We would like to see an expan­sion of the machine learn­ing fair­ness con­ver­sa­tion to think about the full stack. Often, and I would say we did this to some extent, we can look at a sin­gle lay­er of this. But real­ly what you see with that stack is that the oppor­tu­ni­ty for bias to come in can hap­pen through­out, and it may be not total­ly trans­par­ent. So we have to look at the whole sys­tem. We have to look at train­ing data all the way to the users. And so we would like to see more of that hap­pen. Potentially with our group, poten­tial­ly many oth­er peo­ple can cer­tain­ly do this. 

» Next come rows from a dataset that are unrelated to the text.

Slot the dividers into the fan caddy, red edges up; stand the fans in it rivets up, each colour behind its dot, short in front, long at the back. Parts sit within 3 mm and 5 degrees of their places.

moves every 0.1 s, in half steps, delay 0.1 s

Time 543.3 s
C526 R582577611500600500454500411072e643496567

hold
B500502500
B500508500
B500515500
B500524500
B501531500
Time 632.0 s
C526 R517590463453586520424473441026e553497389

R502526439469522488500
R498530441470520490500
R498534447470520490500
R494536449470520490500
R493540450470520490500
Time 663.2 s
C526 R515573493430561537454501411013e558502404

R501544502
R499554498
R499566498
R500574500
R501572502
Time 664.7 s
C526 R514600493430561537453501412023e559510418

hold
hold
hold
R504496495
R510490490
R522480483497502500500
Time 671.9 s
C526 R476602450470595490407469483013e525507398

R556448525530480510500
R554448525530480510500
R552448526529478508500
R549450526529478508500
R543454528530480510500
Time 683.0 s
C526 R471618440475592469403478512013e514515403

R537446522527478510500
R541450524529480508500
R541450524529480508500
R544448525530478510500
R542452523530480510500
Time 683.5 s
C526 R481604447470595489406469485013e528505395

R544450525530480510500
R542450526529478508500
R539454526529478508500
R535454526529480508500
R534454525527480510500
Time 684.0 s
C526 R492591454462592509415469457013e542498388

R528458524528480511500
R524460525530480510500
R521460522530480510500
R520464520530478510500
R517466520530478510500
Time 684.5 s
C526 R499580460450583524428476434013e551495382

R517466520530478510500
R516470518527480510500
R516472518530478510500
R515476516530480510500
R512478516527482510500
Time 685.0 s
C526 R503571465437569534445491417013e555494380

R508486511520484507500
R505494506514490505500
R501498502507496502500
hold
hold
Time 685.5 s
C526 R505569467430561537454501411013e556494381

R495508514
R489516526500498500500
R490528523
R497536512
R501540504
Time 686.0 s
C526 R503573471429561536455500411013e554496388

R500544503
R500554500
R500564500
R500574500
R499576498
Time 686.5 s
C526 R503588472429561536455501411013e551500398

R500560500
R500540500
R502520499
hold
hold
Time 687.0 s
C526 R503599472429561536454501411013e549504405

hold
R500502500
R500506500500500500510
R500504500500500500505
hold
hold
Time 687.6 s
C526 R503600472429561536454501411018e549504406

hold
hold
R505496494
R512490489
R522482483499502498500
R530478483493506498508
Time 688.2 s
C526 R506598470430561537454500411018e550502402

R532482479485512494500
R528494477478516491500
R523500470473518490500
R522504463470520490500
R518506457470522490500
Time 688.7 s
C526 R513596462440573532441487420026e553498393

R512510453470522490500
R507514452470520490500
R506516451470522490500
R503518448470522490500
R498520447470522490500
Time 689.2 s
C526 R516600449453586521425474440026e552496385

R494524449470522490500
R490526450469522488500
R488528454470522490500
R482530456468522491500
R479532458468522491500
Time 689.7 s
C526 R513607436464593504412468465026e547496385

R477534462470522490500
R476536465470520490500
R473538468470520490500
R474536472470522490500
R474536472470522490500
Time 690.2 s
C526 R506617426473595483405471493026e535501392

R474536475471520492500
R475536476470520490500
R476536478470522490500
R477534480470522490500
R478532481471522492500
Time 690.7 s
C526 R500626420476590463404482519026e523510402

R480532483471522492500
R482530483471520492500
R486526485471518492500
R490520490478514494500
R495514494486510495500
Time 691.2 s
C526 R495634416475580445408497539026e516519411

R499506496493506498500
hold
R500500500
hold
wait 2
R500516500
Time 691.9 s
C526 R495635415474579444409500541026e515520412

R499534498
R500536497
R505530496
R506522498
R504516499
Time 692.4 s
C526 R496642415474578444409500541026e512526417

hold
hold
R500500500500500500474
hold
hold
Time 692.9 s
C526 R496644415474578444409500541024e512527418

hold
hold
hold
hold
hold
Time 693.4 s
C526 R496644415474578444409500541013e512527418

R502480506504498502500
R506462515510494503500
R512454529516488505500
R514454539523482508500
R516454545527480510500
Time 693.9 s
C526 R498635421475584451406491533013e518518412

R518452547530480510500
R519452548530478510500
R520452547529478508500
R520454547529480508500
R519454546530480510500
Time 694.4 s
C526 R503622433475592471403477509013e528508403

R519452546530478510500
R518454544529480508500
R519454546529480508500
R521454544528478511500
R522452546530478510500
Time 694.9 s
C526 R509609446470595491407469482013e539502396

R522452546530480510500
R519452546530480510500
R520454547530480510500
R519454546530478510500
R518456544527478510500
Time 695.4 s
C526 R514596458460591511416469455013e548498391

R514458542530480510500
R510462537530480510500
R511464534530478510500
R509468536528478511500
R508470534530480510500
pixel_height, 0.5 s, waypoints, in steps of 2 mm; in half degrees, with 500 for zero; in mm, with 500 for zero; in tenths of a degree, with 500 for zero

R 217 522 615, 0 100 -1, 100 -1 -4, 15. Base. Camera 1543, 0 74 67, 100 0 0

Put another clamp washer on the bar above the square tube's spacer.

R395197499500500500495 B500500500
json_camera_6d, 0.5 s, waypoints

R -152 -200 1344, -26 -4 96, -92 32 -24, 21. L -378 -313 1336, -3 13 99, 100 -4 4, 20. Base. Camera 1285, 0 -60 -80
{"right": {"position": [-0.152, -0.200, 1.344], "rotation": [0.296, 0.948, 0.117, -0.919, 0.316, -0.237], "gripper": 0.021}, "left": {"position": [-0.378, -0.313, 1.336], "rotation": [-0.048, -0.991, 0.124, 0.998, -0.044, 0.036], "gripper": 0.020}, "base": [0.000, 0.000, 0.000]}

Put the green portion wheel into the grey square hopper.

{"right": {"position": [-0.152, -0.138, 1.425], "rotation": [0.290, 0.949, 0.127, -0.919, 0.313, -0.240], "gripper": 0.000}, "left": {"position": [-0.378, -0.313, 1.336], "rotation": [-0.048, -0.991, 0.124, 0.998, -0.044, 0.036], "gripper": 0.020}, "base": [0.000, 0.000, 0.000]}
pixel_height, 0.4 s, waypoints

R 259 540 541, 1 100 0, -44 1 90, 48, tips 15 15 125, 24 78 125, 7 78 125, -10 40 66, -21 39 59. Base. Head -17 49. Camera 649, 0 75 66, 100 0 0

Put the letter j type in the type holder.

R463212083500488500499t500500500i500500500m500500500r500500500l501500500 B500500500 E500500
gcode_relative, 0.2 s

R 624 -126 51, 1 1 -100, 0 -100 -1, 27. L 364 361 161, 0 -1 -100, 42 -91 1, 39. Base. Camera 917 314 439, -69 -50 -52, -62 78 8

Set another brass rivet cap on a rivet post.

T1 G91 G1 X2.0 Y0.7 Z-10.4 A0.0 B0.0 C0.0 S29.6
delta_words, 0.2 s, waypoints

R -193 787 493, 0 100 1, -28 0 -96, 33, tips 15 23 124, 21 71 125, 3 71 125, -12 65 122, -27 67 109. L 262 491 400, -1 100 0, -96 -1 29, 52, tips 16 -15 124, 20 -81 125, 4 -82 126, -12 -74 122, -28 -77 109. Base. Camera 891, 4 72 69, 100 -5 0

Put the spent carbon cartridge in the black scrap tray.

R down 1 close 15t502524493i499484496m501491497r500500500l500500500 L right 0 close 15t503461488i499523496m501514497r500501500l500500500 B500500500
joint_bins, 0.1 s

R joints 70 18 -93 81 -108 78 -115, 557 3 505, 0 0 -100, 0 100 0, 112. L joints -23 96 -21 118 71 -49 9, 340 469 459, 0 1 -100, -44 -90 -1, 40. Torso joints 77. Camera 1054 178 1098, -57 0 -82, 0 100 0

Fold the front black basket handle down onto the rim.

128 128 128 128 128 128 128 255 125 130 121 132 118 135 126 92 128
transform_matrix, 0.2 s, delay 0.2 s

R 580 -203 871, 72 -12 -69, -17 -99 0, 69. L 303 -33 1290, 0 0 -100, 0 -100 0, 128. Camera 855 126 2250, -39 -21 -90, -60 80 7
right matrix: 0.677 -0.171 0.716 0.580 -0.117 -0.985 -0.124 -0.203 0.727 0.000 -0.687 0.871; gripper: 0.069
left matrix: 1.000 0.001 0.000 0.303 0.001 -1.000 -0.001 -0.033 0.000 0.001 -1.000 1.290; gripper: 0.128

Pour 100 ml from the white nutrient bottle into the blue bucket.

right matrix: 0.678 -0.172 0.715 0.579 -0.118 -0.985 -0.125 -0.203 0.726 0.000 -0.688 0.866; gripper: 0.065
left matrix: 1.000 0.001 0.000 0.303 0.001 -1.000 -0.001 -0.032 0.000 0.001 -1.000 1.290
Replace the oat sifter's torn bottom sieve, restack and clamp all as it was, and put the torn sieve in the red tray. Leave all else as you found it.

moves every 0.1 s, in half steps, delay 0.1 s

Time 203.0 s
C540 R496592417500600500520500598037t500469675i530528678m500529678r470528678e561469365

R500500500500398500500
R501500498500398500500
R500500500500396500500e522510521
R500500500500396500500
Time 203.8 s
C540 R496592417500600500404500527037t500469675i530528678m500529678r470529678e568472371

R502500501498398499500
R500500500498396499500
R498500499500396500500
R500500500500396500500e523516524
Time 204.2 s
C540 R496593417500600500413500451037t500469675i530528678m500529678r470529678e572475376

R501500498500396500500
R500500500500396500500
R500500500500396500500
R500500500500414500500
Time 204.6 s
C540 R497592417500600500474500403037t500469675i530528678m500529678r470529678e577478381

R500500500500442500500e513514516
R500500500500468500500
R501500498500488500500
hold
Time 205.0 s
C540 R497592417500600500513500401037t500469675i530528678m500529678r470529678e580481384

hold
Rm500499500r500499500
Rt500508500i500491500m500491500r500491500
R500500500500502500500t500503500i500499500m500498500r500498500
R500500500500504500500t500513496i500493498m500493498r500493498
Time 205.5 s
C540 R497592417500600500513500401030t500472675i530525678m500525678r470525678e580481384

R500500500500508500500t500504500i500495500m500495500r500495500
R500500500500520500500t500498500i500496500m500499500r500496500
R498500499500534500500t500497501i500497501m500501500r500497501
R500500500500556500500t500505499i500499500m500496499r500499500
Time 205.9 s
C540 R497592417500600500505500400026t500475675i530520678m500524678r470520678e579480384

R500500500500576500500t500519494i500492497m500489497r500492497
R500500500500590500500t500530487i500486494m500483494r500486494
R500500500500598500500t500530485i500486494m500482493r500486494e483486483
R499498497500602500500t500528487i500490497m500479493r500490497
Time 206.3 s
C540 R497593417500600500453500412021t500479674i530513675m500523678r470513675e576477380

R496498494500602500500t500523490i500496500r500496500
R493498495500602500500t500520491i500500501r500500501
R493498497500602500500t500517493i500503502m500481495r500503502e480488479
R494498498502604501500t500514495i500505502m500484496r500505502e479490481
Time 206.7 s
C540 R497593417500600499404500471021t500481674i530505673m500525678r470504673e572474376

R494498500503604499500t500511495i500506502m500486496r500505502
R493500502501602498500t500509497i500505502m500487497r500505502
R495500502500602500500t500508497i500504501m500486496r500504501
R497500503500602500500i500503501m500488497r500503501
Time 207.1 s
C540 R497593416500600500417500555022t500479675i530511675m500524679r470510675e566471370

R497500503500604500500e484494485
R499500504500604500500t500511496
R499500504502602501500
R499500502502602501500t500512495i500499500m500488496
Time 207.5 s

And then we’d like to see some cre­ation of tem­plates for dis­clo­sure. So, even if I work at one of these big com­pa­nies and I want to tell the world about, Hey, this is what our API is good for and is not good for,” there’s not a stan­dard for­mat for that. I think they Data Nutrition Project did a great job of kind of putting some­thing out there into the world? But there could be more of this, of telling and help­ing com­pa­nies to under­stand how they can talk about the things that they’re build­ing in ways that prac­ti­tion­ers who are imple­ment­ing this stuff can understand. 

So with that, I would just like to take my moment at the end of this to give a big thanks to Hilary specif­i­cal­ly for guid­ing us along this path, and to all the MIT Media Lab and Berkman staff who’ve helped this pro­gram exist. And if you’d like to come talk to us we have a poster out there. We have a lit­tle more data on that poster. We’d love to talk to you about our project. Thank you very much.